AlanGreene commented 4 years ago

The change in https://github.com/tektoncd/dashboard/pull/1184 is related, as it should now surface the error from the PipelineResource init step step-image-digest-exporter-mj7ch in the list of steps in the PipelineRun view, making it clearer what's failed.

I'll try to reproduce this error with the image-digest-exporter step and see how it handles the remaining steps. We may still need some additional changes for this 'not run' state where they bailed out due to some PipelineResource related issue.

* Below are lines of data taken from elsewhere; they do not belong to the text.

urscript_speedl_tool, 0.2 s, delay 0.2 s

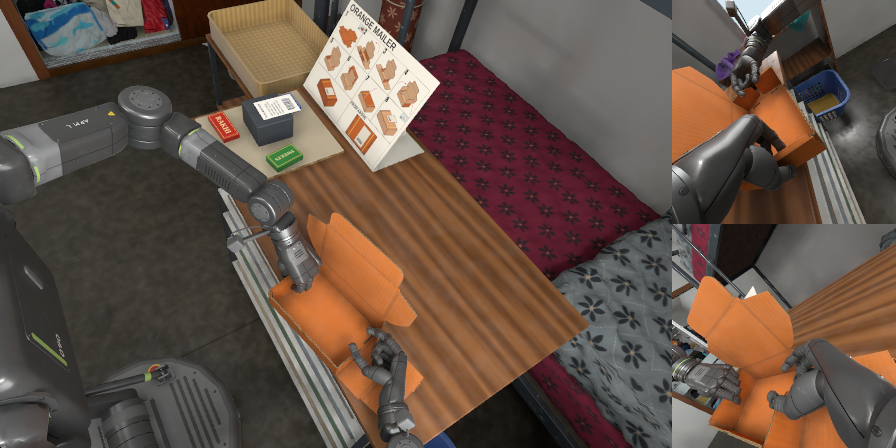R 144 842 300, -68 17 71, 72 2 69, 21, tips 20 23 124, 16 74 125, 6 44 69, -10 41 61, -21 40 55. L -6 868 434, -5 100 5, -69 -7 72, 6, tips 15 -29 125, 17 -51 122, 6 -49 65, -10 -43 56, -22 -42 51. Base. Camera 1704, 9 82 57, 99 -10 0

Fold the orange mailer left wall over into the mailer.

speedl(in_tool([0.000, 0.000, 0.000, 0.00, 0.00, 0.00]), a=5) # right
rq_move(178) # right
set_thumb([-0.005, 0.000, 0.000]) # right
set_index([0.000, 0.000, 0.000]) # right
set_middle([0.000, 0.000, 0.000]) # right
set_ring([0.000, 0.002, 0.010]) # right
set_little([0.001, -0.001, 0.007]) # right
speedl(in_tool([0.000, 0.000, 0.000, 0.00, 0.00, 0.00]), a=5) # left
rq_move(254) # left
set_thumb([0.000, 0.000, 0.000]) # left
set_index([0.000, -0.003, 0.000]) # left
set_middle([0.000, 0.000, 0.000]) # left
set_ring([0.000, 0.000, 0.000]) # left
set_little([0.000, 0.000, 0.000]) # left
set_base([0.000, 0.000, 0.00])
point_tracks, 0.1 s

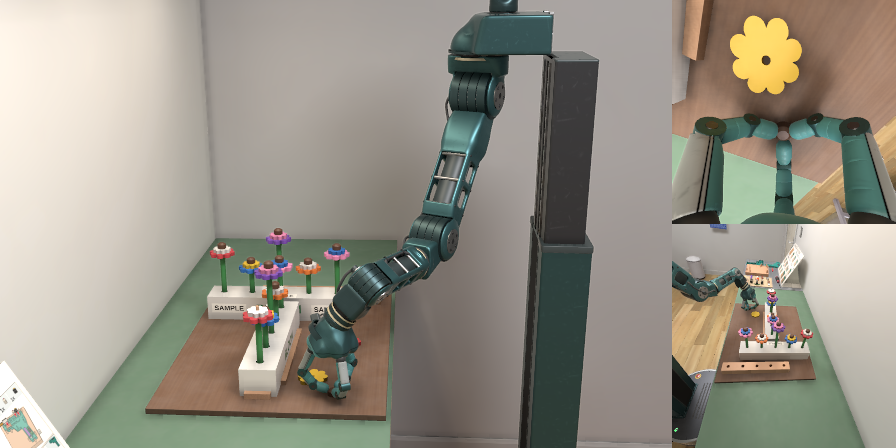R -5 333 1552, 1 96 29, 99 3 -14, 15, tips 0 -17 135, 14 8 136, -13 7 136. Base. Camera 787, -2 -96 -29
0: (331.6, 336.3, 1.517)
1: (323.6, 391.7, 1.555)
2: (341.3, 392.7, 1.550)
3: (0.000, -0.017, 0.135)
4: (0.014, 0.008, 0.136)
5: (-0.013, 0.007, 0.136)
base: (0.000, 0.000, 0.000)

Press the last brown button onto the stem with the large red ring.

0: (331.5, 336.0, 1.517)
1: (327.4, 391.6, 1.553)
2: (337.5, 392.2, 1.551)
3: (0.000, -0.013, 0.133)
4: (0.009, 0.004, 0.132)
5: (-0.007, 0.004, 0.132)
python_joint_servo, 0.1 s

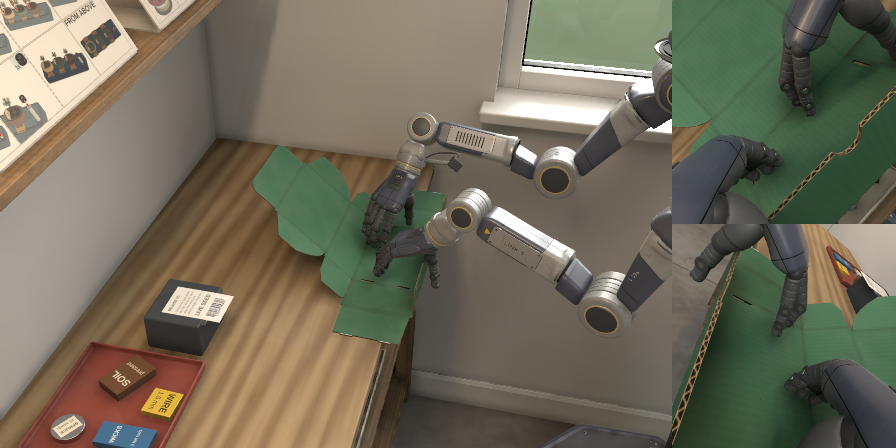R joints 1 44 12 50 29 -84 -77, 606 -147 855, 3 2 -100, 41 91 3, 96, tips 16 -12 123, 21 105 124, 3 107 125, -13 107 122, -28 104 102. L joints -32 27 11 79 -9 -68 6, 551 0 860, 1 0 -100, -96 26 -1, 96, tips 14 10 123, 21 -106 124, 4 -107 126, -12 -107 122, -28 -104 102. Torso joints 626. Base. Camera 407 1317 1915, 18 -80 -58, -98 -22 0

ncskier commented 4 years ago

@hanczar let me do some debugging on the cluster, and I think I found out why the steps say 'Not run' 👍

The imagename-lowercase step is not listed in the PipelineRun/TaskRun’s status section... it should be there since the Task was executed (as we can see from the logs), but it isn't. The Dashboard still displays the imagename-lowercase step, because the Dashboard gets the list of steps from the Task spec. The Dashboard usually gets each step's status and reason fields from the PipelineRun/TaskRun's status section, but since the imagename-lowercase step is not in the PipelineRun/TaskRun's status section, the Dashboard records the step as having an undefined status and reason. The Dashboard logic interprets this undefined status and reason as the step being ‘Not run’ and as a failure. So every step after the imagename-lowercase also says ‘Not run`...

Screen Shot 2020-03-31 at 12 31 10 PM

This screenshot shows:

the Dashboard records the step as having an undefined status and reason

ncskier commented 4 years ago

I created an issue in the Pipelines repo to track this: https://github.com/tektoncd/pipeline/issues/2323

a-roberts commented 4 years ago

@ncskier is this fixed now? I noticed https://github.com/tektoncd/pipeline/issues/2323 is now closed 👀

ncskier commented 4 years ago

Looks like it might be fixed now... although I wasn't able to reproduce the error on my system, so I can't verify that it was fixed.

@hanczaryk would probably have to try to verify, but he was using the OpenShift Operator (which does not have the fix yet).

AlanGreene commented 4 years ago

Closing, please reopen if you're still seeing issues on the latest release.